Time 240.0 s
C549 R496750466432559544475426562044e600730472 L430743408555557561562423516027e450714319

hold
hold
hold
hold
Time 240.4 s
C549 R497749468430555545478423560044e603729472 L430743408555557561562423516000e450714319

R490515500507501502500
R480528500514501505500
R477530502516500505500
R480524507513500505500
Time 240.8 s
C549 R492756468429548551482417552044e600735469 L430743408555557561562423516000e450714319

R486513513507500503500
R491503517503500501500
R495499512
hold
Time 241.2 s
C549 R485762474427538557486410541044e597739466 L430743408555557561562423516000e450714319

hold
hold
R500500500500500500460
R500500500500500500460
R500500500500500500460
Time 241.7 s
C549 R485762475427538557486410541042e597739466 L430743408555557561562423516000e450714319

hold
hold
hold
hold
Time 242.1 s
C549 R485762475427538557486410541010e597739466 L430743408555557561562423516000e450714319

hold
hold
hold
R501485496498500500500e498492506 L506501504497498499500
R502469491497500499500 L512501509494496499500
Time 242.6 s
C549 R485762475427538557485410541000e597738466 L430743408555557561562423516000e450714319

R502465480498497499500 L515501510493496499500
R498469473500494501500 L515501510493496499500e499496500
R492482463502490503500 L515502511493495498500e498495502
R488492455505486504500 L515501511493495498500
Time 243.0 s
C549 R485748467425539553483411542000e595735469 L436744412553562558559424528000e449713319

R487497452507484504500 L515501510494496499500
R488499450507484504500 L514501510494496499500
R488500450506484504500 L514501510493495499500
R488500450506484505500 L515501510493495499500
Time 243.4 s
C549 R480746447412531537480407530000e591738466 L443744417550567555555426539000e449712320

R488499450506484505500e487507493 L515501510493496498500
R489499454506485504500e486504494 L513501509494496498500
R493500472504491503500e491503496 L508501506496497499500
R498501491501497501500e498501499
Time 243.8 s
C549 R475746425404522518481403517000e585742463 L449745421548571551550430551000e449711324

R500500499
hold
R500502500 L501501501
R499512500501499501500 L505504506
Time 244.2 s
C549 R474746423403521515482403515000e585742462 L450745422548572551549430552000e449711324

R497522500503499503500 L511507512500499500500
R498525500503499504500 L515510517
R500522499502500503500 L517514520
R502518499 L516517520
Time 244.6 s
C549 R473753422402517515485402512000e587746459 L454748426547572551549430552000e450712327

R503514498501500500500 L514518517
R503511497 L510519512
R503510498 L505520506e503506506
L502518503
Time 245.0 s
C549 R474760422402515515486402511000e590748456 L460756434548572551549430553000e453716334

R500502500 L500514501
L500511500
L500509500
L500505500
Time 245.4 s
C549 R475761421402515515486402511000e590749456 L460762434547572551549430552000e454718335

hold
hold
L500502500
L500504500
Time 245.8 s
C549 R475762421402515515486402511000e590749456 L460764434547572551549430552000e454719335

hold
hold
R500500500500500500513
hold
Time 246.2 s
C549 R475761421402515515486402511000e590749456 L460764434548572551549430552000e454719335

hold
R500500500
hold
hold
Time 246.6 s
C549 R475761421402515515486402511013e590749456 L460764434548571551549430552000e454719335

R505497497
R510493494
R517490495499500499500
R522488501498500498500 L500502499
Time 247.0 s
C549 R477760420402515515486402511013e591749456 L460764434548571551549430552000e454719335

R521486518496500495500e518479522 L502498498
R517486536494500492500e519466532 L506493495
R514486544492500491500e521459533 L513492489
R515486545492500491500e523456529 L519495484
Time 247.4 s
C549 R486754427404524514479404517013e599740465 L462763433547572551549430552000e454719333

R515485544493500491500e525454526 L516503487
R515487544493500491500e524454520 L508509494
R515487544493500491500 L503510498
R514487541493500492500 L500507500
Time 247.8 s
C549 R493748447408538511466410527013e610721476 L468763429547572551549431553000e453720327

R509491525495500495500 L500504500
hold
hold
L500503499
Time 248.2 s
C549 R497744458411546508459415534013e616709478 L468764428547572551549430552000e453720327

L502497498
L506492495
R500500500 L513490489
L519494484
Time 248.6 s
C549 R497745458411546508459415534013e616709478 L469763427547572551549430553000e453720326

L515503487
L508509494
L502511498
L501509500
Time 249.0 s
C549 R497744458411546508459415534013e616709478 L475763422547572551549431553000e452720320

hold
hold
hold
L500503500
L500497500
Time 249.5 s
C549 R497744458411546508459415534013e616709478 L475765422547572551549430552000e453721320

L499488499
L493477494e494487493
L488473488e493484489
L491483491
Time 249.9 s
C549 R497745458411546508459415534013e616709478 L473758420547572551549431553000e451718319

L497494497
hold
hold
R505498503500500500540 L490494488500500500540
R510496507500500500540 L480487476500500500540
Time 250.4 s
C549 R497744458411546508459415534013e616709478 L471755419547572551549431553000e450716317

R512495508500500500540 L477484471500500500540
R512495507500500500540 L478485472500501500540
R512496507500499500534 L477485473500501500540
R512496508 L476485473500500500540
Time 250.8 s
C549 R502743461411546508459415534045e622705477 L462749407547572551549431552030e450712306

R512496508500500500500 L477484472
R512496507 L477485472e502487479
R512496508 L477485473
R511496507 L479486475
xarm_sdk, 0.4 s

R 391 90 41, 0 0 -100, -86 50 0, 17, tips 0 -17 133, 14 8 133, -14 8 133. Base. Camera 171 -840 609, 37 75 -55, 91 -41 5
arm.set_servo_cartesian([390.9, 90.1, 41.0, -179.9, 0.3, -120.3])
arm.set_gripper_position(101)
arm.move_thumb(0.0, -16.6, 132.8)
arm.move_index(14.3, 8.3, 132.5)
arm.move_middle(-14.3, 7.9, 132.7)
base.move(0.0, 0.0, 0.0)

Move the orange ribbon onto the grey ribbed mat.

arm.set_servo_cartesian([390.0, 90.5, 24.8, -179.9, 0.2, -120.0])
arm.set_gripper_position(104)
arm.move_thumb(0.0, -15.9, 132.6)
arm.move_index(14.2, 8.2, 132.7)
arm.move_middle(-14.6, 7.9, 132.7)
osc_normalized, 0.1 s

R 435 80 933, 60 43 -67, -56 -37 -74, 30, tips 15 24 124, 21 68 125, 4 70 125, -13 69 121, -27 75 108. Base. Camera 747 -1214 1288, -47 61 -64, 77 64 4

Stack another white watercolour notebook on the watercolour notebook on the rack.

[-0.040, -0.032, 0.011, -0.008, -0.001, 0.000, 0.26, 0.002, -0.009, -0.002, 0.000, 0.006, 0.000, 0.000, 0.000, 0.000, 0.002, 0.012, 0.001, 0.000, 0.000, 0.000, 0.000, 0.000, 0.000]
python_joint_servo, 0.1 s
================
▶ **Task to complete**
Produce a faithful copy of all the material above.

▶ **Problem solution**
Time 240.0 s
C549 R496750466432559544475426562044e600730472 L430743408555557561562423516027e450714319

hold
hold
hold
hold
Time 240.4 s
C549 R497749468430555545478423560044e603729472 L430743408555557561562423516000e450714319

R490515500507501502500
R480528500514501505500
R477530502516500505500
R480524507513500505500
Time 240.8 s
C549 R492756468429548551482417552044e600735469 L430743408555557561562423516000e450714319

R486513513507500503500
R491503517503500501500
R495499512
hold
Time 241.2 s
C549 R485762474427538557486410541044e597739466 L430743408555557561562423516000e450714319

hold
hold
R500500500500500500460
R500500500500500500460
R500500500500500500460
Time 241.7 s
C549 R485762475427538557486410541042e597739466 L430743408555557561562423516000e450714319

hold
hold
hold
hold
Time 242.1 s
C549 R485762475427538557486410541010e597739466 L430743408555557561562423516000e450714319

hold
hold
hold
R501485496498500500500e498492506 L506501504497498499500
R502469491497500499500 L512501509494496499500
Time 242.6 s
C549 R485762475427538557485410541000e597738466 L430743408555557561562423516000e450714319

R502465480498497499500 L515501510493496499500
R498469473500494501500 L515501510493496499500e499496500
R492482463502490503500 L515502511493495498500e498495502
R488492455505486504500 L515501511493495498500
Time 243.0 s
C549 R485748467425539553483411542000e595735469 L436744412553562558559424528000e449713319

R487497452507484504500 L515501510494496499500
R488499450507484504500 L514501510494496499500
R488500450506484504500 L514501510493495499500
R488500450506484505500 L515501510493495499500
Time 243.4 s
C549 R480746447412531537480407530000e591738466 L443744417550567555555426539000e449712320

R488499450506484505500e487507493 L515501510493496498500
R489499454506485504500e486504494 L513501509494496498500
R493500472504491503500e491503496 L508501506496497499500
R498501491501497501500e498501499
Time 243.8 s
C549 R475746425404522518481403517000e585742463 L449745421548571551550430551000e449711324

R500500499
hold
R500502500 L501501501
R499512500501499501500 L505504506
Time 244.2 s
C549 R474746423403521515482403515000e585742462 L450745422548572551549430552000e449711324

R497522500503499503500 L511507512500499500500
R498525500503499504500 L515510517
R500522499502500503500 L517514520
R502518499 L516517520
Time 244.6 s
C549 R473753422402517515485402512000e587746459 L454748426547572551549430552000e450712327

R503514498501500500500 L514518517
R503511497 L510519512
R503510498 L505520506e503506506
L502518503
Time 245.0 s
C549 R474760422402515515486402511000e590748456 L460756434548572551549430553000e453716334

R500502500 L500514501
L500511500
L500509500
L500505500
Time 245.4 s
C549 R475761421402515515486402511000e590749456 L460762434547572551549430552000e454718335

hold
hold
L500502500
L500504500
Time 245.8 s
C549 R475762421402515515486402511000e590749456 L460764434547572551549430552000e454719335

hold
hold
R500500500500500500513
hold
Time 246.2 s
C549 R475761421402515515486402511000e590749456 L460764434548572551549430552000e454719335

hold
R500500500
hold
hold
Time 246.6 s
C549 R475761421402515515486402511013e590749456 L460764434548571551549430552000e454719335

R505497497
R510493494
R517490495499500499500
R522488501498500498500 L500502499
Time 247.0 s
C549 R477760420402515515486402511013e591749456 L460764434548571551549430552000e454719335

R521486518496500495500e518479522 L502498498
R517486536494500492500e519466532 L506493495
R514486544492500491500e521459533 L513492489
R515486545492500491500e523456529 L519495484
Time 247.4 s
C549 R486754427404524514479404517013e599740465 L462763433547572551549430552000e454719333

R515485544493500491500e525454526 L516503487
R515487544493500491500e524454520 L508509494
R515487544493500491500 L503510498
R514487541493500492500 L500507500
Time 247.8 s
C549 R493748447408538511466410527013e610721476 L468763429547572551549431553000e453720327

R509491525495500495500 L500504500
hold
hold
L500503499
Time 248.2 s
C549 R497744458411546508459415534013e616709478 L468764428547572551549430552000e453720327

L502497498
L506492495
R500500500 L513490489
L519494484
Time 248.6 s
C549 R497745458411546508459415534013e616709478 L469763427547572551549430553000e453720326

L515503487
L508509494
L502511498
L501509500
Time 249.0 s
C549 R497744458411546508459415534013e616709478 L475763422547572551549431553000e452720320

hold
hold
hold
L500503500
L500497500
Time 249.5 s
C549 R497744458411546508459415534013e616709478 L475765422547572551549430552000e453721320

L499488499
L493477494e494487493
L488473488e493484489
L491483491
Time 249.9 s
C549 R497745458411546508459415534013e616709478 L473758420547572551549431553000e451718319

L497494497
hold
hold
R505498503500500500540 L490494488500500500540
R510496507500500500540 L480487476500500500540
Time 250.4 s
C549 R497744458411546508459415534013e616709478 L471755419547572551549431553000e450716317

R512495508500500500540 L477484471500500500540
R512495507500500500540 L478485472500501500540
R512496507500499500534 L477485473500501500540
R512496508 L476485473500500500540
Time 250.8 s
C549 R502743461411546508459415534045e622705477 L462749407547572551549431552030e450712306

R512496508500500500500 L477484472
R512496507 L477485472e502487479
R512496508 L477485473
R511496507 L479486475
xarm_sdk, 0.4 s

R 391 90 41, 0 0 -100, -86 50 0, 17, tips 0 -17 133, 14 8 133, -14 8 133. Base. Camera 171 -840 609, 37 75 -55, 91 -41 5
arm.set_servo_cartesian([390.9, 90.1, 41.0, -179.9, 0.3, -120.3])
arm.set_gripper_position(101)
arm.move_thumb(0.0, -16.6, 132.8)
arm.move_index(14.3, 8.3, 132.5)
arm.move_middle(-14.3, 7.9, 132.7)
base.move(0.0, 0.0, 0.0)

Move the orange ribbon onto the grey ribbed mat.

arm.set_servo_cartesian([390.0, 90.5, 24.8, -179.9, 0.2, -120.0])
arm.set_gripper_position(104)
arm.move_thumb(0.0, -15.9, 132.6)
arm.move_index(14.2, 8.2, 132.7)
arm.move_middle(-14.6, 7.9, 132.7)
osc_normalized, 0.1 s

R 435 80 933, 60 43 -67, -56 -37 -74, 30, tips 15 24 124, 21 68 125, 4 70 125, -13 69 121, -27 75 108. Base. Camera 747 -1214 1288, -47 61 -64, 77 64 4

Stack another white watercolour notebook on the watercolour notebook on the rack.

[-0.040, -0.032, 0.011, -0.008, -0.001, 0.000, 0.26, 0.002, -0.009, -0.002, 0.000, 0.006, 0.000, 0.000, 0.000, 0.000, 0.002, 0.012, 0.001, 0.000, 0.000, 0.000, 0.000, 0.000, 0.000]
python_joint_servo, 0.1 s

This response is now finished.